Stories in Need of a Savior

Updates | Stories | Lives Changed

I walked with Dennis Noble through the Five Points neighborhood of Denver. He and his wife, Shelley, started ministering in the area shortly after he graduated from Denver Seminary in 1972. As their first ministry to the community, the Nobles started a Christian, summer day camp. That same summer, Dennis was appointed as a missionary with Missions Door. After three summers of day camps and three years of raising support, Dennis and Shelley started the Church of the Risen Lord. Today their ministry is simply and exhaustively living life with a variety of inner city people in and around the Five Points area: sharing meals, homes, time, and the love of Christ with their neighbors. The Nobles’ heart is to give urban, problem-plagued, and dearly loved people a chance to know Christ through the church.

As Dennis and I continued through Denver’s only “historic, cultural” neighborhood, he pointed at the old, brick homes and recounted stories of families that had lived there. These stories were not separate from the Nobles; they were also a part of their story. For example, after several hardships, one family allowed their son to move in with the Nobles from middle school all the way through college. While that is an exceptional example, the Nobles’ lives are intertwined with this community in much more subtle ways as well. Dennis often walks the blocks around his home to chat with his neighbors, but admits he runs into many of them at the Safeway supermarket. He asks about their lives, their families and their stories.

When the Nobles moved to the neighborhood, they bought two houses side-by-side. One was to be their home and the other, their church. That “church building” is now used as a sort-of halfway house for members of their church or others in the community who need transitional housing. Dennis shared that a man, a friend of his, who had been previously incarcerated, is currently living there. Forty-one years later, the Nobles still live in the same house, but the church has moved… all the way across the street.

Upon entering the church, smiling faces of church members greeted us on two large corkboards filled with photos. Dennis gestured at each one and shared who they were. “This is Latoya. She is learning to drive right now. Look how photogenic she is…” Then, “This is José. He lives just down the street from us. We invited him to church when he was younger, but he left for awhile and then came back…” and so on.

In their home, I sat across the table from Dennis and Shelley as they shared countless stories of friends and neighbors who had entered, and sometimes exited, their lives. Some were success stories and others ended sadly. They worried over a young teen who would appear in criminal court the next day, but they beamed about a single mother who often serves in their church and also helped Shelley immensely through her recent back issues.
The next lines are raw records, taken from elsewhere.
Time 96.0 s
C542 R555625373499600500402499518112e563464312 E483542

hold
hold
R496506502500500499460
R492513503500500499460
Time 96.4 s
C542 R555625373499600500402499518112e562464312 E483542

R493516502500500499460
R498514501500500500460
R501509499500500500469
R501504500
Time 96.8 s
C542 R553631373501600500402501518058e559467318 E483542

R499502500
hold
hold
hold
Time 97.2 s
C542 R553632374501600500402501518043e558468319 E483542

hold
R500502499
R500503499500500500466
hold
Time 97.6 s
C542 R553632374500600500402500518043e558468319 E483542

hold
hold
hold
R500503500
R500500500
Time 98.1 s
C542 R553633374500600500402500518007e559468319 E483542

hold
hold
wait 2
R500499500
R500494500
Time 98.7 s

The Nobles recognize that each of these people have a story that is deeper than the face value of their situation. They understand that the circumstances people are in, the trials they face, or even the mistakes they make do not make them broken. It is simply a part of their story. Dennis knows this reality personally.

When Dennis was born, his biological father abandoned him and his mother. His mother tried to raise him but could not take care of him on her own. They moved in with other family members, but Dennis was soon “adopted” by relatives. In his short life to that point, Dennis experienced life being abandoned by a parent, with a single-parent, and in an adopted family. He reminisced about growing up this way, with different families, and attending church with a neighbor before accepting Christ as his personal Savior and heavenly Father. His circumstance, the beginning to his story, gave Dennis an understanding of what some might call a “broken” family or life; however, the Nobles do not use the word “broken”.

Through his early experiences, Dennis gained the ability to communicate with compassion and respect to others in similar circumstances. He knows that they, their families, and their homes are not “broken”. Instead, he is understanding of their story, a story that needs a Savior. The Nobles and their church seek to be the hands and feet of Jesus Christ in the Five Points neighborhood. From working with single-parents and pro-life organizations to the homeless population and people in trouble with the law, from children to the elderly and all those in between, the Nobles want to introduce the hero, the protagonist, Jesus, into the story of their community—not a broken community, just one waiting on a Savior.